Похороны были, действительно, грандиозны и великолепны, — как выражаются в Одессе на «магазинном языке», — до «nec plus ultra».[8]
У нас интеллигентным людям хорошо умирать, но плохо жить.
Годовщина
Год тому назад мы хоронили товарища Н. И. Розенштейна.
Ему привелось слишком мало работать в Москве, чтоб его успели узнать, узнавши — оценить, оценивши — полюбить.
На похоронах были журналисты, — и ни одного из тех, ради кого он бился, работал. Никого из публики, общества.
Это были вдвойне печальные похороны.
Но сквозь «печали облако» всё же проглянуло солнце.
Только один луч, но настоящего солнца.
Когда наш маленький кортеж прибыл на еврейское кладбище, оказалось, что надо ждать ещё часа полтора.
— Роют другую могилу.
— Почему?
— Узнав, что покойный был журналист, ему, вместо приготовленной, роют другую могилу, на почётном месте.
Это было для меня ново и оригинально.
Я «привык» уже хоронить товарищей на Ваганьковском.
Много их там лежит, — и друзей и бывших «врагов».
Мы проходим обыкновенно среди пышных мавзолеев.
«Мавзолеев первой гильдии».
Затем мы идём среди памятников, убранных засохшими лаврами.
С этих скромных памятников глядят громкие и славные имена.
Это «труппа» Ваганьковского кладбища.
Могилы великих артистов.
Мы выходим на край кладбища. Перед глазами ширь и простор. По опушке леса идут холмики безвестных могил.
Тут и вырыта могила товарища.
И при виде забытых на краю кладбища могил вспоминается горький Некрасовский стих.
Люди таланта жили, творили, страдали, а потом из них, как говорит Базаров, «растёт лопух».
И только.
Мысль положить журналиста непременно на почётном месте принадлежала простым, совсем не интеллигентным людям, заведующим еврейским кладбищем «членам погребального братства».
Они вряд ли читают газеты, и о журналисте Розенштейне никогда не слыхали.

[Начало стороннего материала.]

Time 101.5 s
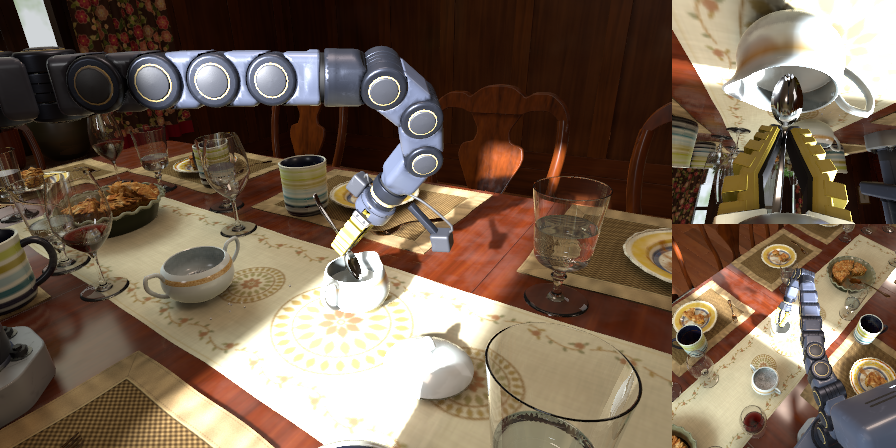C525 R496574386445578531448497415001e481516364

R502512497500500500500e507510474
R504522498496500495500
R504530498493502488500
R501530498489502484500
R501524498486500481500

— Он работал головой, — просто объяснил один из членов братства, — его надо положить на почётном месте.
И на почётном месте рядом лежал на еврейском кладбище не банкир, а художник Левитан.
Говорят, что евреи ценят только деньги.
Это все «знают», и в этом никто не сомневается.
Но среди еврейских книг есть книга «Кабала».
Это восточная поэма, цветистая, фантастическая.
Настоящий «ковёр из цветов фантазии», как зовут поэзию арабы.
Священную эту книгу признают из евреев только «хассидимы», — «трясущиеся», названные так потому, что они прыгают и трясутся всем телом, когда молятся. Они делают это в буквальное исполнение Писания, где сказано, что, молясь, надо радоваться и трепетать всем существом своим.
Наивно верующие люди, они считают и наивную поэму святой.
В этой поэме рассказано о конце мира.
Когда евреи придут в царство небесное, — «Тот, имени Которого не дерзает произносить язык», будет так рад увидеть Свой избранный народ, что не будет знать, чем выразить Свою радость.
У Адоная есть одна забава — рыба Левиафан.
Во время отдыха он играет с этой рыбой.
И Адонай-Иегова, чтоб показать избранному народу свою радость, изготовит эту рыбу и угостит ею желанных и жданных гостей.
— И будут есть ту рыбу, — говорит поэма, — учёные — с головы, а неучи — с хвоста.
Так думает о работе мысли тот народ, про который говорят, что он ценит только деньги.
Согласитесь, что это странно!
Люди так высоко ценят мысль, знание людей, которые «работают головой».
А между тем все «знают», что они ценят, умеют ценить, могут ценить только деньги, и ничего, кроме денег!
Откуда знают?
Талмуд говорит:
— В реке есть всякая рыба, — хорошая и плохая. Но тухлая рыба плавает сверху, воняет, и её все видят.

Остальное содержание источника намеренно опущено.